ただし効率についても、マルチスレッド性能に関しては特別優れている訳ではないかもしれない点は一応留意です。

「Ryzen 9 7950X3D」は標準でややマイルドな電力になっているため効率が良く見えますが、7950Xでも最大温度や電力制限を調整することで、わずかな性能を犠牲にして消費電力を大きく下げることが可能なのが報告されています。両者の物理的な違いは「3D V-Cache」のほぼ一点であるため、7950Xも120W – 162Wに設定することでマルチスレッド処理時には同等の効率と省電力性を手にすることが可能性が高いです。そのため、やはりマルチスレッド面の方を重視するのであれば、コスト面を考慮すれば7950Xの方にやや優位性があるのかなという印象です。

とはいえ、「3D V-Cache」を搭載して大きく向上したゲーミング性能差を埋めることはまず無理なので、ゲーミングを重視するなら間違いなく「Ryzen 9 7950X3D」の方が最適と言えると思います。

各項目での評価は以上のような感じになります。最後に全体的なものとしてまとめたいと思います。

既存の上位CPUである「Ryzen 9 7950X」や「Core i9-13900K」は、マルチスレッド性能・効率・ゲーミング性能のどれかでは競合モデルにやや負ける状況がありましたが、「Ryzen 9 7950X3D」は全てがトップクラスのままで維持できるCPUです。「3D V-Cache」の制限によりマルチスレッド面では不利になるものの、その差はわずかであり、大きなネックになるほどではありません。あらゆる面で1位のCPUとはなりませんでしたが、総合的な性能では1番をあげても良いレベルの、あらゆる面で非常に優れた効率的なハイエンドCPUです。

ただし、一番の問題はやはり価格です。発売時の想定価格は111,800円となっており、めちゃくちゃ高価です。記事執筆時点では7950Xよりも約2.2万円、「Core i9-13900K」よりも3万円近く高価です。発売直後はやや高価であることが予想されるため、今後の値下げも多少期待はできると思いますが、コスト的に7950Xよりは高価な状況は維持されると思いますから、頭一つ抜けて高価なCPUであることは変わらないと予想されます。

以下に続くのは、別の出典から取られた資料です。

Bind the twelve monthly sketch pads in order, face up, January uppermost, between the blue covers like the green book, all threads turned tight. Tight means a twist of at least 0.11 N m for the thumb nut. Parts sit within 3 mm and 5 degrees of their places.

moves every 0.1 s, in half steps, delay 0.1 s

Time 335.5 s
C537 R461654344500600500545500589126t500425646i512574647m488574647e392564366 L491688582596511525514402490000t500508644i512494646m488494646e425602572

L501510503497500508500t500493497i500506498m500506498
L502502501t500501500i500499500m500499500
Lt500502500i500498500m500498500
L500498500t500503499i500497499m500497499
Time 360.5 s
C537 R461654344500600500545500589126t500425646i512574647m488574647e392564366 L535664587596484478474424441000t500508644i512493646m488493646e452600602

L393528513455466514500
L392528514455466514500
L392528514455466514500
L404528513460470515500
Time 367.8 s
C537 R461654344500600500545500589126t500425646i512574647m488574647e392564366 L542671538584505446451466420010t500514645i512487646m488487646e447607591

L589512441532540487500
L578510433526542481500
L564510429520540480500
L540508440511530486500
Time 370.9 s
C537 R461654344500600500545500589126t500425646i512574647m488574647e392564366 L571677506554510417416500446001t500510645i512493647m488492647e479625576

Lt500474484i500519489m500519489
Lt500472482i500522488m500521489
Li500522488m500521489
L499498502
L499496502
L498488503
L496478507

そのため、純粋な処理性能のみを考えた場合のコスパは「Core i9-13900K」に大きめに負けてしまいます。電力や発熱で優位性がある点は考慮すべきですが、常に安定した高パフォーマンスを求めるなら高性能な電源やクーラーは必須ですし、この価格のCPUを検討するレベルのハイエンドユーザーにとっては些細な差です。

この価格とコスパの点については個人の用途や好みに左右される部分なので、明確な評価はここではしません。ただし、個人的な見解としては、自作ユーザーには最も強力なハイエンドCPUとして高い地位を得ると思いますが、BTOでは変わらず「Core i9-13900K」人気が続きそうな気がします。


といった感じで、記事は以上になります。

同時に発売される「Ryzen 9 7900X3D」と、4月に発売予定の「Ryzen 7 7800X3D」の性能も気になるところですが、ひとまずは恐らく最も注目度の高い「Ryzen 9 7950X3D」に触れてみました。価格の高さはやはり気になるところですが、Core i9にゲーミング性能で真っ向から対抗できるRyzenが遂に最新世代で登場したのは非常に面白い市場になると思います。性能とコスパのみで見れば少し不利ではありますが、電力面では明らかに勝っているのが一般消費者にどう評価され、どのような地位に落ち着くのが非常に興味深いです。